Mayor Gerber: Newspaper Industry Dying So City Must Do Its Own Coverage

Coconut Creek Mayor Marilyn Gerber told me today that she thinks her city's $60,000 payment to Coconut Creek Life to subsidize her column and other city content is one of the few ways to inform voters what is going on in their city.

gerbermarilyn.jpg
Sun-Sentinel
Mayor Gerber
"The major complaint we always get, always, always, is that people don't know what's going on," said Gerber, whose column has resulted in a complaint to the Florida attorney general.  "There's a lack of communication. We try really hard to communicate with our residents, and we try whatever means we have. I have gotten very positive comments about the magazine. How much newspaper coverage is there in Coconut Creek? Not that I'm anxious to have the New Times cover us, but the newspaper business is falling apart right now."

Gerber says that because there is so little coverage in her city, the magazine and the city's Comcast cable TV station are just about all that a lot of the city's 50,000 residents have left. Despite the apparent dearth of local government information, the city chooses not to televise its commission meetings, and Mayor Gerber opposes doing so.

"We do not televise our city hall meetings," she said. "I think it makes a lot of the commission meeting irrelevant when people just want to get

on TV."

Maybe, but it also keeps the City Commission working largely outside of the public eye. I told Gerber that it seems the city doesn't want the people to see the sausage getting made, as it were, and some people might think she only wants Coconut Creek to release tidy little bits of pre-packaged information to the public.

"People will say whatever they want to say," she said.

Gerber said she didn't know that a city activist had filed a complaint against her for latest column in Coconut Creek Life. James Freeman, a member of the nonprofit Concerned Citizens of Coconut Creek, alleges that Gerber violated SB 216, a new state law that forbids governments or elected officials from spending taxpayer money to advocate for or against a political issue. In the column, Gerber clearly argues against the passage of Amendment 4, which would give voters the right to approve or deny any changes to comprehensive land-use plans. The column, which begins with the line "Don't vote!!!", offers numerous arguments against the amendment, which Gerber strongly opposes.

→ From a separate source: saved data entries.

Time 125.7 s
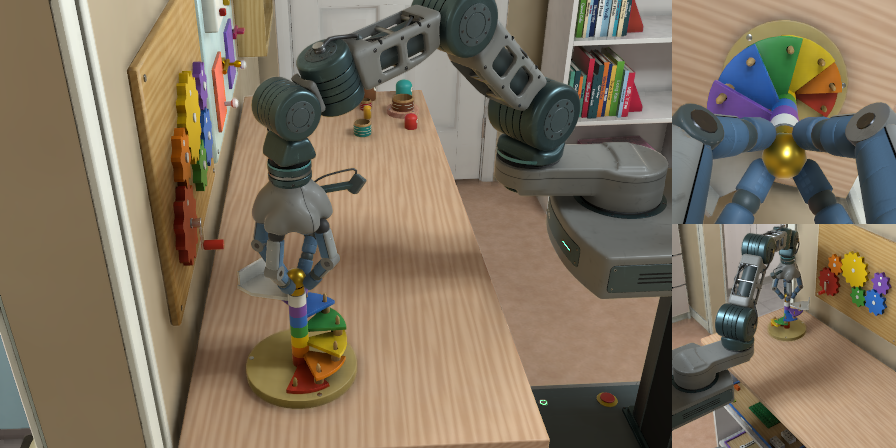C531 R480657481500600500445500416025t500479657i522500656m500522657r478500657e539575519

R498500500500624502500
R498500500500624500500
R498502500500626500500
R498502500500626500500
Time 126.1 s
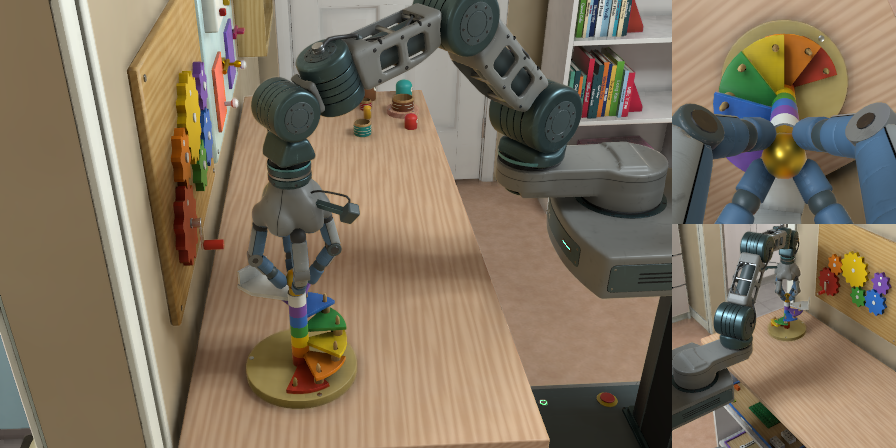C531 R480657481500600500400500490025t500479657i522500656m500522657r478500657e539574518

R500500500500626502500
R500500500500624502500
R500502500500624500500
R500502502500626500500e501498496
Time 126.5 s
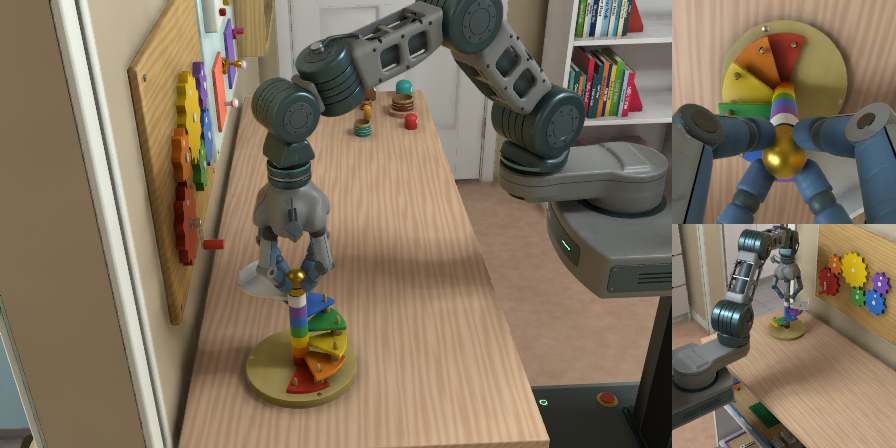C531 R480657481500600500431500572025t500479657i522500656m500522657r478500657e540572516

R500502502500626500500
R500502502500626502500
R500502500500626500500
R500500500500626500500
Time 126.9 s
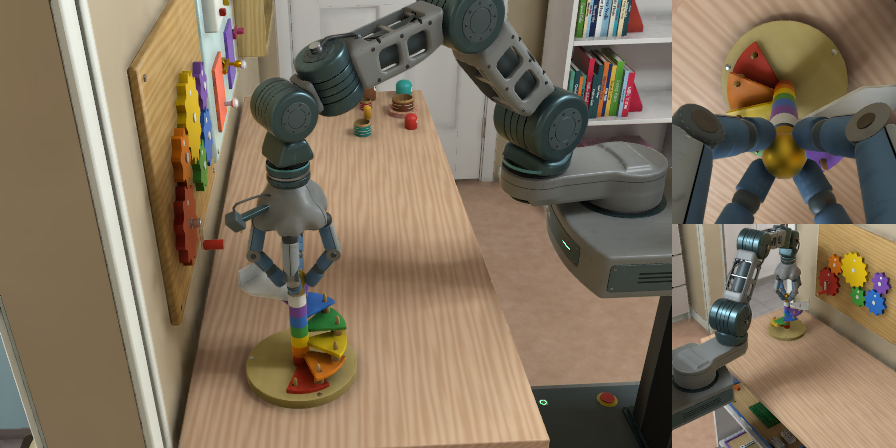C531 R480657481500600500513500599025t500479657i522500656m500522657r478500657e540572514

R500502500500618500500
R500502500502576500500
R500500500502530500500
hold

"Honestly I think people need to know what they are voting on, and since this was well before election time, this was a good time to do that," she said. "I thought I was being very careful."

If state investigators find that Gerber violated the law, she could be charged with a misdemeanor and be fined civilly as much as $1,000. If nothing else, this should be an interesting test case for the law, which was steadfastly opposed by municipal employees but passed by the Legislature and signed into law by Gov. Charlie Crist in June.